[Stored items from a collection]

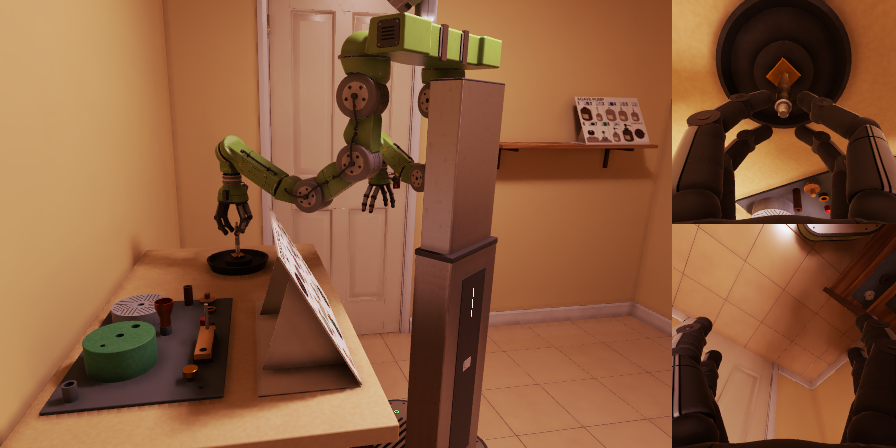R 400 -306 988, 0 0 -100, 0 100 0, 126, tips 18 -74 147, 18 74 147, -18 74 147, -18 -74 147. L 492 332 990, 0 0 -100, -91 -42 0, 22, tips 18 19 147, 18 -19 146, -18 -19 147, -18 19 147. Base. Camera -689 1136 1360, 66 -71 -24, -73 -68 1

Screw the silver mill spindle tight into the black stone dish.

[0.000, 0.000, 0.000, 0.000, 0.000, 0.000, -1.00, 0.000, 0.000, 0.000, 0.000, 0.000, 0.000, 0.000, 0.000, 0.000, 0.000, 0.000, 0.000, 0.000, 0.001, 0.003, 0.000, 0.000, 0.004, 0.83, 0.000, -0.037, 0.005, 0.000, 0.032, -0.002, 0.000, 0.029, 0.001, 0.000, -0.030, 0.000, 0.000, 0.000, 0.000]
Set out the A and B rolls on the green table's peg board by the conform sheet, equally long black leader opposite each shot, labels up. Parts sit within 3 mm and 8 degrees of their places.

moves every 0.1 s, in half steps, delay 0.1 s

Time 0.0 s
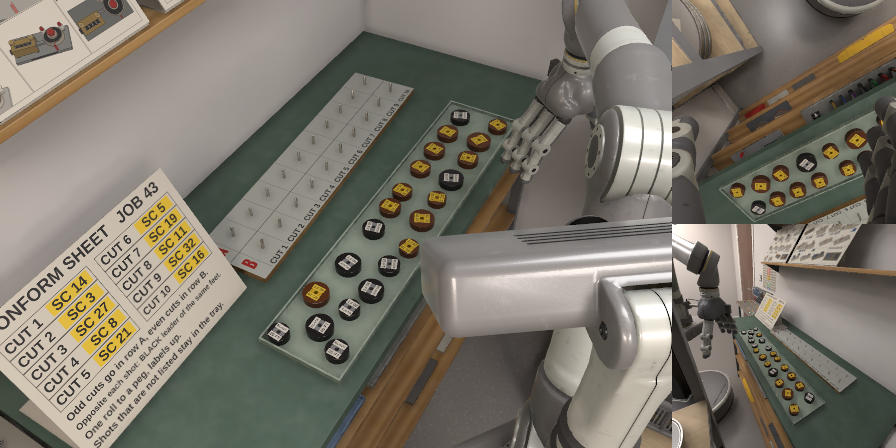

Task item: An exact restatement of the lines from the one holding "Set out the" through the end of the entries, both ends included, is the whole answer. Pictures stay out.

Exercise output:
Set out the A and B rolls on the green table's peg board by the conform sheet, equally long black leader opposite each shot, labels up. Parts sit within 3 mm and 8 degrees of their places.

moves every 0.1 s, in half steps, delay 0.1 s

Time 0.0 s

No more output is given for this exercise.